2 The Therapeutae were itinerant healers in the first century CE. The Latin term is derived from Philo’s Greek Therapeutai (Θϵραπϵυταί), and denotes ‘one who is attendant to the gods’, that is, a healing conduit who treats dis-ease in both a spiritual and more strictly medical sense (New World Encyclopedia Citation2020). The word Therapeutae is also cognate with the Sanskrit ‘Theravadan’, an early Buddhist tradition originating in India, where Buddhism had been established some 500 years earlier. The Theravadan monks and nuns were sent by Ashoka singly and in groups along the tentacular Silk Road to spread the teachings and healings of the early Buddhist traditions. The Therapeutae were the link among various healing traditions; Ayurvedic Buddhists, the Greek followers of Asklepios some two hundred years later and Jewish charismatic healers like Jesus were linked by the single belief that dis-ease caused illness, and that it was necessary to re-establish ease or balance as its remedy, and that spiritual healing was fundamental to all types of sickness, soul torment and madness. The philosopher Philo describes that historical moment in some detail (Fordham University Citation2021).

3 In terms of the healing qualities of mask and masquing that resonates through these performances, we should note that mask was also called persona, which literally means ‘hearing through’. The term is borrowed from Latin, but derived from the Ancient Greek πρόσωπον (prósōpon, face or appearances). In the Ancient Greek and Roman theatre, then, the mask was not simply an amplification of the face and appearances but of voice and sound as well.
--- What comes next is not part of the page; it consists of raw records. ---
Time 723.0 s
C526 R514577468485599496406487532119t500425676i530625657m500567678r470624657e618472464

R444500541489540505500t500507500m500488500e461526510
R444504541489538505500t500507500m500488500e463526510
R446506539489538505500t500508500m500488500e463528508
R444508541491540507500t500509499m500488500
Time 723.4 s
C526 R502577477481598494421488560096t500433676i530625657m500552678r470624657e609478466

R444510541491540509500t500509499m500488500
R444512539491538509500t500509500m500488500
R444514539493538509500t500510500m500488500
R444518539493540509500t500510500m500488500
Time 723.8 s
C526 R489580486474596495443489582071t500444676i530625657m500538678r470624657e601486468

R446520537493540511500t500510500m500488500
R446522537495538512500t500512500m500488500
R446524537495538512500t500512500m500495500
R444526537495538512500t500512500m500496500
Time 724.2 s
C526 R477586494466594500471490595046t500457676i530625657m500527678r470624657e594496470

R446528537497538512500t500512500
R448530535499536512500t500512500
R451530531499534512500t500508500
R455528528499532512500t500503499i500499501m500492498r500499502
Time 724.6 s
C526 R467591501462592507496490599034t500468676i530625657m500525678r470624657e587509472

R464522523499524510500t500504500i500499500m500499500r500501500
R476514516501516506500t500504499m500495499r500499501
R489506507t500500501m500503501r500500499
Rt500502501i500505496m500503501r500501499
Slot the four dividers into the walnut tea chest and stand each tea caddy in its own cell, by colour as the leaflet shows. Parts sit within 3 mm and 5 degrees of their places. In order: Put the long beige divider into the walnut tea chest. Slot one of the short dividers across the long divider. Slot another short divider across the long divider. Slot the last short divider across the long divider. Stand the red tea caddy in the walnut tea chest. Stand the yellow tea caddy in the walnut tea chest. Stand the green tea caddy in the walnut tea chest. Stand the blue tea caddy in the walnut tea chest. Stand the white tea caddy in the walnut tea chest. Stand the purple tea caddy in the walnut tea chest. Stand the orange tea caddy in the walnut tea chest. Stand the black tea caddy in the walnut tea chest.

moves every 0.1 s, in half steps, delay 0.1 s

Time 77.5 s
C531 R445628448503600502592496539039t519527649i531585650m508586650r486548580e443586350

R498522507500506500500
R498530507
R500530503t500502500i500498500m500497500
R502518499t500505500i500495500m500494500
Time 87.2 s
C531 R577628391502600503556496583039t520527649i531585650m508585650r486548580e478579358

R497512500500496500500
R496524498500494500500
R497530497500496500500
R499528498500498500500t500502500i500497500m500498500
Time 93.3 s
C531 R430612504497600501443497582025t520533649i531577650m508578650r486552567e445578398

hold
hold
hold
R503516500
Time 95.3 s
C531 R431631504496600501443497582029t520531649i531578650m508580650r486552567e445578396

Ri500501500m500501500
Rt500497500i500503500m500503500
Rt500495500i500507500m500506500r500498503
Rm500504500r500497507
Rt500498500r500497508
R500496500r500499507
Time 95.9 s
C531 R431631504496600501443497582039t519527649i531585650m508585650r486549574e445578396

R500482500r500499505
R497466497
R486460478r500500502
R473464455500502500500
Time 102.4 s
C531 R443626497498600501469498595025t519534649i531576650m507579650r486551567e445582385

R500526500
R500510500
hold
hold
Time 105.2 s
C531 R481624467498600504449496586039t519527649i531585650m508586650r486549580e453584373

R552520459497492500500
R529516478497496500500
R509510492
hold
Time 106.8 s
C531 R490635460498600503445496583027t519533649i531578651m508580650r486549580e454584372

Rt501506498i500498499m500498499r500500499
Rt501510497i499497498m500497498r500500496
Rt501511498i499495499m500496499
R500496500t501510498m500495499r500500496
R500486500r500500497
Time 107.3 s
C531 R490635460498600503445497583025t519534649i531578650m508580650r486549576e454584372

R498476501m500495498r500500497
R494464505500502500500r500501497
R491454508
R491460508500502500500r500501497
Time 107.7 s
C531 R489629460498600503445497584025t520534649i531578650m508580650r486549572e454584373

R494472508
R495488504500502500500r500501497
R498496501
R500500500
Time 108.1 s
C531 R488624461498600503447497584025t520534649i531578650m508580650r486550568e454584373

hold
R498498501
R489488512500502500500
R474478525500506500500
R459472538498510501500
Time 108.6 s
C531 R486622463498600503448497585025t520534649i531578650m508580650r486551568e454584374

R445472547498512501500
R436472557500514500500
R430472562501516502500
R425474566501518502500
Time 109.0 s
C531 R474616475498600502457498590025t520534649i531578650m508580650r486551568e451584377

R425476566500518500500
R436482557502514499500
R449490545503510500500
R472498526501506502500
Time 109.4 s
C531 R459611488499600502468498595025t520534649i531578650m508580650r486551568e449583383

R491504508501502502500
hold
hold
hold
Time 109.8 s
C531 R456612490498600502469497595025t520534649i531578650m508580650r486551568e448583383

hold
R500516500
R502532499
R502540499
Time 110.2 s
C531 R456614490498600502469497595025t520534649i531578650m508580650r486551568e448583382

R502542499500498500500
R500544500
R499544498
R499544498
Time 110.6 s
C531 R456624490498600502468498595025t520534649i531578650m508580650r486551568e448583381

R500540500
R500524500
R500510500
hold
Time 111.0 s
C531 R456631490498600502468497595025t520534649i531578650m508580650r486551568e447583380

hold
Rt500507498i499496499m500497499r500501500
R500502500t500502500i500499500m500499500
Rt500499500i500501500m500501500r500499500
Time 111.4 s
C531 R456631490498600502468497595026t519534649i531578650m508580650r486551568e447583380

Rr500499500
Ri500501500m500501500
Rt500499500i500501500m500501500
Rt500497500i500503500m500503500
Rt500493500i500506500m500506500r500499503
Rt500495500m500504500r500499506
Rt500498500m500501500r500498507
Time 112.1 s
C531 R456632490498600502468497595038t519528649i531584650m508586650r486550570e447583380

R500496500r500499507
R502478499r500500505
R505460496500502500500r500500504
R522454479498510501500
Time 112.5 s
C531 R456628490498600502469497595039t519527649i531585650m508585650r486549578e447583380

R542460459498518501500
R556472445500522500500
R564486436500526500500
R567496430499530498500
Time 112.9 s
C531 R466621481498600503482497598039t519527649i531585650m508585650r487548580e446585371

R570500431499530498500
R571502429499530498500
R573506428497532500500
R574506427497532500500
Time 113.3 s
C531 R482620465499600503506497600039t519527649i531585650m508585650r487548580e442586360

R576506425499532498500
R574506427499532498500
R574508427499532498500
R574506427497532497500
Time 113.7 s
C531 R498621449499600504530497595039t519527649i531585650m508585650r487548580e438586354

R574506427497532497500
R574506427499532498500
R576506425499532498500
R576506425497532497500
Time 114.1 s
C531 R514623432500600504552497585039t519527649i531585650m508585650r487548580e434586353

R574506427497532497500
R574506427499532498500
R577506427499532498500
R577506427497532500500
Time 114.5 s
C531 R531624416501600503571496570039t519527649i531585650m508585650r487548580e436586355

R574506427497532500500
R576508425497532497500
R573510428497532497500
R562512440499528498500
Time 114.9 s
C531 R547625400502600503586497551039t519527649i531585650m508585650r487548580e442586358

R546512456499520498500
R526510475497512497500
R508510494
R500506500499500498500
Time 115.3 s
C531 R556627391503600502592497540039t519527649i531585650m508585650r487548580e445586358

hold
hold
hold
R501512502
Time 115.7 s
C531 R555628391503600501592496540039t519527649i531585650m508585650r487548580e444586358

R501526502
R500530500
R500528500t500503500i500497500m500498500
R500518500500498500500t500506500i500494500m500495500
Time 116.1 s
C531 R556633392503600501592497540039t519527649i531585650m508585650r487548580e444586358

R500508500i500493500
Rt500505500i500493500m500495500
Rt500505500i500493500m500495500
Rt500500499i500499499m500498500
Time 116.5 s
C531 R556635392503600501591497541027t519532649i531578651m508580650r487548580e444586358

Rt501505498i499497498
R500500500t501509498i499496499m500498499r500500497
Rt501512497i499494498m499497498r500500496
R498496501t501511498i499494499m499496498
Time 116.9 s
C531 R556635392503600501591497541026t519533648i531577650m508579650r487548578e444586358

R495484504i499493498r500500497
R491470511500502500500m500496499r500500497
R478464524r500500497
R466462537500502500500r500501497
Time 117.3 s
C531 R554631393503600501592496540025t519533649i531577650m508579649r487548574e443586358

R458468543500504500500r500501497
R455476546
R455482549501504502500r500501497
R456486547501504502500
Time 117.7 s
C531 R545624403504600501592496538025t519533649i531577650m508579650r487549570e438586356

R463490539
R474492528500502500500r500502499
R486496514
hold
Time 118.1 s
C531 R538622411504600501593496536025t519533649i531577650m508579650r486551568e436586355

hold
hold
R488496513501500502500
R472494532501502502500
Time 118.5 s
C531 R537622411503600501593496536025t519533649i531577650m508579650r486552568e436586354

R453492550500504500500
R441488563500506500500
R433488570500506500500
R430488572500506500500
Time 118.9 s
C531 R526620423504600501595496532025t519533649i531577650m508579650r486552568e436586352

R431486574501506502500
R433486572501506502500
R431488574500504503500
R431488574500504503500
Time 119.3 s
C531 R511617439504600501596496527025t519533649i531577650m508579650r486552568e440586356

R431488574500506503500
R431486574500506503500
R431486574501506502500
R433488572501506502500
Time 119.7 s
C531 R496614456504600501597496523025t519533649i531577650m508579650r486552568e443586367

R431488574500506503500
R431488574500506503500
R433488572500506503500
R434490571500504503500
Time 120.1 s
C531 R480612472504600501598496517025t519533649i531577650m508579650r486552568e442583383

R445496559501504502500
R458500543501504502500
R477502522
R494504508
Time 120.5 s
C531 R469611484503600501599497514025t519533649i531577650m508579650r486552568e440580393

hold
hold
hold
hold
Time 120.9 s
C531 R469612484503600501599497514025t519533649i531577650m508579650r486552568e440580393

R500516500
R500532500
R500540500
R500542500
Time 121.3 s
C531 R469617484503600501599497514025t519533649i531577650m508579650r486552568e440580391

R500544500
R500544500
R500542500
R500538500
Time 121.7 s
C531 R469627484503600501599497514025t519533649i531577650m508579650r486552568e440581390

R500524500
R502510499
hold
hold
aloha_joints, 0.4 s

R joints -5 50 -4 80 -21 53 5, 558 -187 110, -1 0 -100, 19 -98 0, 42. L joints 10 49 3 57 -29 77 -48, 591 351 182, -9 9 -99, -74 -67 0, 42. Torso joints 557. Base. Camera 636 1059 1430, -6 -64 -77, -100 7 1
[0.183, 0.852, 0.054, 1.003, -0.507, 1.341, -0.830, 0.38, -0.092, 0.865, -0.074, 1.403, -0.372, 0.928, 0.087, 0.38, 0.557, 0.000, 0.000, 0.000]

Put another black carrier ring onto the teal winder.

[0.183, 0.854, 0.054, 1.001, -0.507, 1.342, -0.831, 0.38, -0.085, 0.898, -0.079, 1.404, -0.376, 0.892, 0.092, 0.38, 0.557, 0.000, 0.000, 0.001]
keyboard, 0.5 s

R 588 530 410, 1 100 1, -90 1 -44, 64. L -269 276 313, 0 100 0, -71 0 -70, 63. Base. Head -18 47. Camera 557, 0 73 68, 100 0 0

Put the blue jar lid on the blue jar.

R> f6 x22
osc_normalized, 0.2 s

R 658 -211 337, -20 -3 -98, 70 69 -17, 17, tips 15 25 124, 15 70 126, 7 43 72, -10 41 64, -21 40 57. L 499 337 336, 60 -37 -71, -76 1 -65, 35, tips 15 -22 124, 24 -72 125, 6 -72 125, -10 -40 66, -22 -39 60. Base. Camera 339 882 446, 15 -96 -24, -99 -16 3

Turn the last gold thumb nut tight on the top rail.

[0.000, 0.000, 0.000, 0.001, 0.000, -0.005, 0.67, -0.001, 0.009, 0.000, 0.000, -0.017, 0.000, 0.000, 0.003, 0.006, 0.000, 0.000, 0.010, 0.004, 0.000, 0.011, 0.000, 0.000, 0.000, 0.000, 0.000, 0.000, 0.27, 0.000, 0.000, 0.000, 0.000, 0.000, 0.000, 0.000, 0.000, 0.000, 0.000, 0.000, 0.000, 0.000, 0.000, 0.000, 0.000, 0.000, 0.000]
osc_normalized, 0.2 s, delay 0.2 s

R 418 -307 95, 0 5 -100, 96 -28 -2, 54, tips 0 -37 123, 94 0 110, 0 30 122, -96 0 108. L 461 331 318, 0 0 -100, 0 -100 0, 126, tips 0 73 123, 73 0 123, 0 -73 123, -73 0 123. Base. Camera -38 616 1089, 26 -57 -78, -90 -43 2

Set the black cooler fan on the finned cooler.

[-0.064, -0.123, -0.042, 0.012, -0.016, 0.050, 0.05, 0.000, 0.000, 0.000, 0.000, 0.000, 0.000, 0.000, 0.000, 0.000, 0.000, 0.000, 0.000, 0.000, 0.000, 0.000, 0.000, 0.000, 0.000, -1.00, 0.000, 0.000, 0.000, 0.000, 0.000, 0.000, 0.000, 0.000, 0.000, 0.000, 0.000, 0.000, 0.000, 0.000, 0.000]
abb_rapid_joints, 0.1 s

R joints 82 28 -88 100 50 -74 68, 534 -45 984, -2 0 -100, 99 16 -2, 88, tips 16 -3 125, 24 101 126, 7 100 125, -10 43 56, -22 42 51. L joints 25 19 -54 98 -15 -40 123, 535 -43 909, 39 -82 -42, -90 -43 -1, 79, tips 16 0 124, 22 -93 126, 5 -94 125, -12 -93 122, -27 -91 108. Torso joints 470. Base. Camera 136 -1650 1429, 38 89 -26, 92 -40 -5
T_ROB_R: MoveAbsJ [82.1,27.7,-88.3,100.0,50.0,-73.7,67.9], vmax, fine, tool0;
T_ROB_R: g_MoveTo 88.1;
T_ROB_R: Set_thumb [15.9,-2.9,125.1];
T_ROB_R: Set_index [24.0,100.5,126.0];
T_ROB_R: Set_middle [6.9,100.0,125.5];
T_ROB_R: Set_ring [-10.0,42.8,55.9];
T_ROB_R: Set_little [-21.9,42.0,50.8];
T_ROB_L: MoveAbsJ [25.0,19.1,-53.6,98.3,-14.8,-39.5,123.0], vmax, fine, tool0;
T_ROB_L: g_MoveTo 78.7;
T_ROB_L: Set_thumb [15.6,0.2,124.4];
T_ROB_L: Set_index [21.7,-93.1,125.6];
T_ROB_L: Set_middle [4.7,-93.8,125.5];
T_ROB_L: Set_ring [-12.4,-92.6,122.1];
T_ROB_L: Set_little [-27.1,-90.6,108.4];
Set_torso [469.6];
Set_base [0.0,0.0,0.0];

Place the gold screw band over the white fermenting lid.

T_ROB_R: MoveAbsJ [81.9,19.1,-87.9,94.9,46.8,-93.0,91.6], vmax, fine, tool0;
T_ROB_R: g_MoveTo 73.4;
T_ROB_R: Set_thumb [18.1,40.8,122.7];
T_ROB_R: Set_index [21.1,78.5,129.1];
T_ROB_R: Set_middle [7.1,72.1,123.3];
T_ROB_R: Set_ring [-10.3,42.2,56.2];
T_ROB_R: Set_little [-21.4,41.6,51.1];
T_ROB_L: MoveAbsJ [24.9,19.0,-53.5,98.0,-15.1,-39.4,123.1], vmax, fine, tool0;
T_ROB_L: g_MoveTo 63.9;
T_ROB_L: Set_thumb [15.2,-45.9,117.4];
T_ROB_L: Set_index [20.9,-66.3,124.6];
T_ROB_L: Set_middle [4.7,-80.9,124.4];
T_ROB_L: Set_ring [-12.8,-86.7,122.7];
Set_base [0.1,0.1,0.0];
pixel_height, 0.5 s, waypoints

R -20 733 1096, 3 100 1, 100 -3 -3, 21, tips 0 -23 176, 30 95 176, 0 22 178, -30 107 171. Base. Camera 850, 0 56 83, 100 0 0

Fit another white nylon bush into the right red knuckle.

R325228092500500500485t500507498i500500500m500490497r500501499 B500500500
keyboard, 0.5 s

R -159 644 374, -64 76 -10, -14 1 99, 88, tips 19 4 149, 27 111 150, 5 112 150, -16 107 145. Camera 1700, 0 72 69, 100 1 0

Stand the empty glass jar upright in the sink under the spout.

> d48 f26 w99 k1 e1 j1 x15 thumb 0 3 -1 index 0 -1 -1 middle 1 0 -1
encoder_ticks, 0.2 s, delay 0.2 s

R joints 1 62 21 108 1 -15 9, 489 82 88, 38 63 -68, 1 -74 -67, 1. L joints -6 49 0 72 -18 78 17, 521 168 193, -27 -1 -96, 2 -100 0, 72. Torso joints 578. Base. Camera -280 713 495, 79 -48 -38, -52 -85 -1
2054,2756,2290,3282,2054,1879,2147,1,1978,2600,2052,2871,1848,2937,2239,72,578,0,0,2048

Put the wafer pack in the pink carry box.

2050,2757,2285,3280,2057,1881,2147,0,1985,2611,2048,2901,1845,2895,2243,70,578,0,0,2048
It might very well be that mask was intended to transmit sight and song to those in the Asklepieion as well as to the back rows of the theatre.

4 See Pleading in the Blood: The art and performances of Ron Athey (Johnson Citation2013) to engage with the ‘blood readings’ of Athey and Franko B respectively, and how the work of each was received at the time.

5 The main actors in the following notes, Physarum polycephalum—the ‘slime mould’, as they are rather disparagingly named—belongs to an obscure sixth kingdom of life, the Mycetozoa, a microbial form that branched off from the evolutionary tree before animals split from plants and fungi. Its name means ‘many headed’. P. polycephalum is a golden-brown creature of constantly changing boundaries, an ancient, strangely intelligent organism with no brain or nervous system, enveloping prey in its flows until some stressor—hunger, thirst, diminishing habitat, parasitic invasion, climate distress—drives them to release their Strange Attractor, a chemical distress call (Alim et al. Citation2017).

6 When the stress alarm is sounded, the solitary single-cell creatures organize themselves into a cooperative community, an acellular plasmodium. Previously invisible, they coalesce into visibility as they meet and transform from a multiplicity into a single organism, dissolving boundaries, cell walls and individual identities in order to form a single fruit designed to disseminate their genetic information. And there are costs in doing so: some of the creatures must sacrifice themselves to become a portion of the fruiting stalk that now rises slowly above the viscous body in order to hold aloft the fruit that will burst and spread cellular spores to new, more habitable locales.

7 In their movements as a single person (in the animist sense) P. polycephalum form/s spatial memories. They can navigate mazes modelled on the Tokyo transit system intelligently and efficiently (Sheldrake Citation2020: 15). They learn and teach others of its species, moving seemingly chaotically, changing directions, pulsating, moving as a Body-without-Organs, shapeless, permeating/being permeated, all in response to distress signals in its environment.

8 They move through space during crises, organizing, confronting and eluding danger, finding shared sustenance among themselves. They follow the flows and current, the spoors and pathways, in order to disseminate their information. And while some may sacrifice themselves in order to broadcast their core messages of life into the future, they do so in the course of preserving their community at all costs. These creatures, these persons, are primordial. They endure.